The petition does not allege the time that Roy concluded installation of the furnace relative to the date of the fire. The petition can be read to allege that the fire occurred while Roy was in the process of installing the furnace. If the evidence supported such a conclusion, coverage would have been provided to Roy under this policy. Because the allegations taken as true would result in liability to Roy, CU at least initially owed Roy the duty to defend.
While the duty to defend may exist in circumstances where it is apparent that there is no coverage, it is predicated on some possibility that the allegations, when supported by competent evidence, can be proven. Even if all the allegations of Allstate's petition were supported by competent evidence, the undisputed facts could not create a situation that would trigger coverage. Accordingly, we find that the duty CU owed to Roy to defend him in the lawsuit filed by Allstate terminated once Roy established through his deposition testimony the undisputed facts as to the date of installation and the date of the fire.

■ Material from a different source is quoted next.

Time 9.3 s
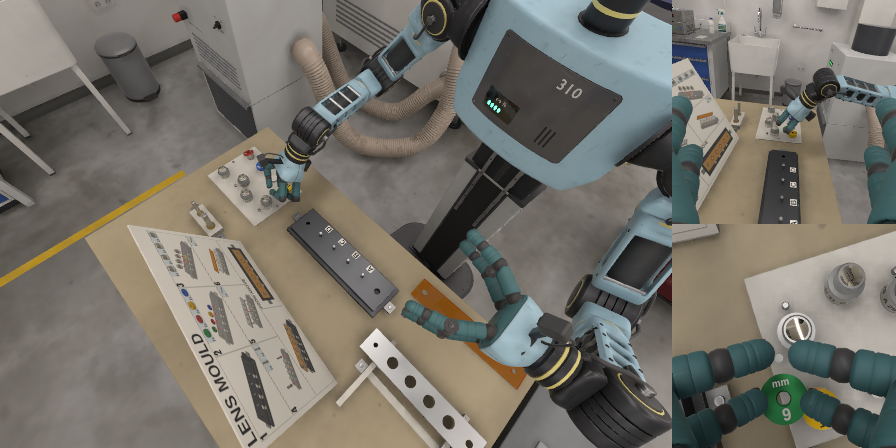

After our review of the record and in appreciation of the extent of the legal services necessary to defend this suit, we award to Roy $500.00 for CU's failure to defend from the date of the filing of the petition through the date of Roy's deposition testimony. La.Code Civ.Proc. art. 2164. See Strauss v. Rivers, 595 So. 2d 706, 709 (La. App. 5th Cir.1992).
Conclusion
Based on the foregoing reasons, we reverse the judgment of the trial court. We render judgment in the amount of $500.00 to *1334 Roy for CU's failure to defend from the date of the filing of Allstate's petition through the date of Roy's deposition testimony. Allstate is assessed three-fourths of all costs of this appeal, with the remaining one-fourth assessed against Roy.
REVERSED AND RENDERED.
NOTES
[1] A.C. Hodges died after the filing of the petition of intervention. The Estate of A.C. Hodges was substituted as intervenor.

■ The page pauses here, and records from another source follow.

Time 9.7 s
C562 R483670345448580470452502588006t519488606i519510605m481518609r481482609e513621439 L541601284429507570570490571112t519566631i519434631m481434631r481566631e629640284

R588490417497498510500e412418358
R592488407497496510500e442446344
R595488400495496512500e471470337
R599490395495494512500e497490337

[2] CU maintained that it did not provide coverage to Roy under the facts alleged in the original and amended petitions in a motion for summary judgment which was denied by the trial court. A reconsideration of that motion was also denied.
[3] In Commercial Union Insurance Company v. Allstate Insurance Company, 93-CM-1895, this court dismissed CU's unlodged appeal from an interlocutory judgment which did not show the requisite irreparable injury.
[4] The policy defines an "incidental contract" as:
any written (1) lease of premises, (2) easement agreement, except in connection with construction or demolition operations on or adjacent to a railroad, (3) undertaking to indemnify a municipality required by municipal ordinance, except in connection with work for the municipality, (4) side track agreement, or (5) elevator maintenance agreement[.]
[5] The stipulated judgment entered into by the parties and signed by the trial court on November 4, 1993, states in pertinent part, "Roy's negligence in improperly installing the heat venting system was the sole cause of the December 4, 1987, house fire and the resulting damages of Allstate and [Intervenor Hodges]." When Allstate stipulated to the legal conclusion that Roy's negligence in improperly installing the furnace was the sole cause of the damages sustained, it precluded a finding of negligence based on any other cause including a failure to warn.